Mantan Menteri Perdagangan Thomas Trikasih Lembong alias Tom Lembong resmi melaporkan majelis hakim yang memvonisnya dalam kasus dugaan korupsi impor gula ke Mahkamah Agung (MA). Pelaporan ini dilakukan tak lama setelah ia dibebaskan dari tahanan usai menerima abolisi dari Presiden Prabowo Subianto, yang sebelumnya telah mendapatkan persetujuan dari Dewan Perwakilan Rakyat (DPR).
Tim penasihat hukum Tom Lembong mendatangi Gedung Pelayanan Terpadu Satu Pintu (PTSP) MA di Jakarta Pusat pada Senin (4/8/2025) sekitar pukul 12.45 WIB untuk menyampaikan laporan secara resmi. Laporan tersebut ditujukan kepada Badan Pengawas MA dan Komisi Yudisial (KY) sebagai bentuk keberatan atas putusan dan proses persidangan yang dianggap tidak adil.
“(Yang dilaporkan) seluruh majelis hakim yang memutus perkara Pak Tom ini, karena tidak ada dissenting opinion di situ,” ujar Zaid Mushafi, penasihat hukum Tom, kepada awak media.
Adapun ketiga hakim yang dilaporkan adalah Dennie Arsan Fatrika selaku ketua majelis, serta dua hakim anggota yaitu Purwanto S. Abdullah dan Alfis Setyawan. Zaid menyayangkan tidak adanya pendapat berbeda (dissenting opinion) dari salah satu anggota majelis hakim yang dapat mencerminkan adanya evaluasi kritis dalam pengambilan putusan.
Menurut Zaid, selama proses persidangan di Pengadilan Tindak Pidana Korupsi Jakarta, terdapat indikasi bahwa salah satu hakim anggota tidak menjunjung tinggi asas presumption of innocence atau asas praduga tak bersalah. Sebaliknya, hakim tersebut justru diduga telah menerapkan presumption of guilty atau praduga bersalah sejak awal pemeriksaan, yang menurutnya sangat bertentangan dengan prinsip peradilan yang adil dan objektif.
“Jadi Pak Tom ini seolah-olah memang orang yang sudah pasti bersalah, tinggal dicari alat buktinya,” kata Zaid.
Awalnya Zaid enggan menyebut nama hakim yang dimaksud, namun kemudian ia menyatakan bahwa hakim anggota yang dianggap bersikap tidak profesional adalah Alfis Setyawan. “Yang cenderung, menurut kami, melakukan unprofessional conduct adalah hakim anggota Pak Alfis,” tambahnya.
Zaid mencontohkan bahwa dalam sidang sebelumnya, Alfis dinilai menggiring kesimpulan berdasarkan keterangan sepihak dari saksi-saksi.

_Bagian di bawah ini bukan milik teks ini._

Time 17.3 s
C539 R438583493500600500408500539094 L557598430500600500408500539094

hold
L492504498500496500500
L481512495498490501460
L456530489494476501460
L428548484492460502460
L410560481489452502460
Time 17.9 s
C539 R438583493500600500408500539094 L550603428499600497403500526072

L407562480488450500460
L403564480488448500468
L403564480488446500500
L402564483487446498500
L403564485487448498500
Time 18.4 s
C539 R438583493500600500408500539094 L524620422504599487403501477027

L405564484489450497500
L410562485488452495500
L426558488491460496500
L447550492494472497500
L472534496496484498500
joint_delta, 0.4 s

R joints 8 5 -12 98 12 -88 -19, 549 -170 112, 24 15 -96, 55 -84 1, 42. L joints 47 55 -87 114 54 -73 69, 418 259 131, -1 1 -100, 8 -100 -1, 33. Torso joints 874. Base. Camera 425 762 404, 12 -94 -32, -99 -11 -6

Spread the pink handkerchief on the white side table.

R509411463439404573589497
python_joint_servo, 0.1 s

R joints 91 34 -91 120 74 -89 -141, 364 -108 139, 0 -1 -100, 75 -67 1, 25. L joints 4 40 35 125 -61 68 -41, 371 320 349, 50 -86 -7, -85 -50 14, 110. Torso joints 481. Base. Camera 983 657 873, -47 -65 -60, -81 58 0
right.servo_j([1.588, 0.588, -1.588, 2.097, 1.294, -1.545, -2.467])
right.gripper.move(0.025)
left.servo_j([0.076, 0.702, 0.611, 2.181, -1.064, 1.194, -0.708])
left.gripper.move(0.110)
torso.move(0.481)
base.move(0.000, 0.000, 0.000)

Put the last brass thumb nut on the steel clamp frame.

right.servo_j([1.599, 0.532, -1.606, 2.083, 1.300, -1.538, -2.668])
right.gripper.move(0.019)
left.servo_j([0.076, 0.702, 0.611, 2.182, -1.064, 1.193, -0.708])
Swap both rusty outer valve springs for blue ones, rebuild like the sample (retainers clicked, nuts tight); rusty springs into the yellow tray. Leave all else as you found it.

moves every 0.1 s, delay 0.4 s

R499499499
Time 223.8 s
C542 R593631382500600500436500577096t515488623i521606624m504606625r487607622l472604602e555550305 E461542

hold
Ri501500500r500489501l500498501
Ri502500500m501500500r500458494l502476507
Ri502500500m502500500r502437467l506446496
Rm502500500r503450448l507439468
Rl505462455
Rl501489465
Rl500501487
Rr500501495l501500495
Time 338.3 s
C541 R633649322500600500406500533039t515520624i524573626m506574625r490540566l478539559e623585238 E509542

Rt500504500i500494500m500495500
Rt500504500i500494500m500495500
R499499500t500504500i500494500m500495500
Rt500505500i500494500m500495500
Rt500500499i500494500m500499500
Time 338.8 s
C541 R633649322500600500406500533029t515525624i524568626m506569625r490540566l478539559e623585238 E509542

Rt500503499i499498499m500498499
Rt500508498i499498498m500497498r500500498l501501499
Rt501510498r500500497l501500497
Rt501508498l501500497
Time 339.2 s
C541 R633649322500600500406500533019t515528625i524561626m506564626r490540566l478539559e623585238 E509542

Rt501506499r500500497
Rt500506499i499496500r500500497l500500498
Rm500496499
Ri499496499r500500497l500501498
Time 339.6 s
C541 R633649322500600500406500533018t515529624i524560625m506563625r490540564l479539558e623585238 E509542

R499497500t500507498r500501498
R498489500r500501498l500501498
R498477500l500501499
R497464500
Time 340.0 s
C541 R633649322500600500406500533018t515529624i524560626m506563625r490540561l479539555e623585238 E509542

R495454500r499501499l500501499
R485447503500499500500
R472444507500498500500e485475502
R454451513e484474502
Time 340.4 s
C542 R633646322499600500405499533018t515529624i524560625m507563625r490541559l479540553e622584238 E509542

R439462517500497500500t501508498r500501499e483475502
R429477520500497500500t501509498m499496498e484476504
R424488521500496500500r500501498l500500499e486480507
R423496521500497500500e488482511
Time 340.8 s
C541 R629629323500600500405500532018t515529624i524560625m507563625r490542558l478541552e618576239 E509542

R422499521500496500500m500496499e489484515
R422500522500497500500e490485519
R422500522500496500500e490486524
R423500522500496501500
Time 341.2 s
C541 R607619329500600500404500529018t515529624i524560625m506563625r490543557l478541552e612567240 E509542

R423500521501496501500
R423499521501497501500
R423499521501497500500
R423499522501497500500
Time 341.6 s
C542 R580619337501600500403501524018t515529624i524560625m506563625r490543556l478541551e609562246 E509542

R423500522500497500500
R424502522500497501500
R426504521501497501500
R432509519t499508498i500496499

Selain itu, ia juga mengkritik pertimbangan hukum yang dibacakan Alfis, yang menyatakan bahwa Tom Lembong menganut prinsip ekonomi kapitalis dalam kebijakan impornya. Padahal, menurut Zaid, dalam perkara tersebut juga diungkap bahwa pelaksanaan impor gula dilakukan melalui koperasi, yang secara ideologis justru mencerminkan sistem ekonomi kerakyatan, bukan kapitalisme.
“Kalau memang yang melaksanakan tugas pemerintah adalah koperasi, lalu di mana letak kapitalismenya? Apakah koperasi ini kapitalis?” sindir Zaid.
Zaid menekankan bahwa pelaporan ini tidak dimaksudkan untuk menyerang pribadi para hakim maupun institusi Mahkamah Agung. Sebaliknya, laporan ini merupakan bentuk kontrol hukum yang bertujuan untuk mendorong perbaikan sistem peradilan, agar tidak ada lagi warga negara yang mengalami hal serupa.
“Pak Tom ingin ada evaluasi menyeluruh agar prinsip keadilan tetap dijaga dan tidak tercederai oleh penyalahgunaan wewenang hakim. Ini langkah konstruktif, bukan balas dendam,” ujar Zaid.
Sebagaimana diketahui, Tom Lembong sebelumnya divonis bersalah oleh majelis hakim Pengadilan Tipikor Jakarta dalam perkara dugaan tindak pidana korupsi importasi gula periode 2015–2016 saat menjabat sebagai Menteri Perdagangan. Ia dijatuhi hukuman pidana penjara selama 4 tahun 6 bulan dan denda Rp750 juta subsider 6 bulan kurungan.
Namun, setelah melalui proses politik dan pertimbangan hukum, Presiden Prabowo Subianto memberikan abolisi terhadap putusan tersebut. Tom Lembong pun resmi dibebaskan dari Lembaga Pemasyarakatan Cipinang pada Jumat, 1 Agustus 2025.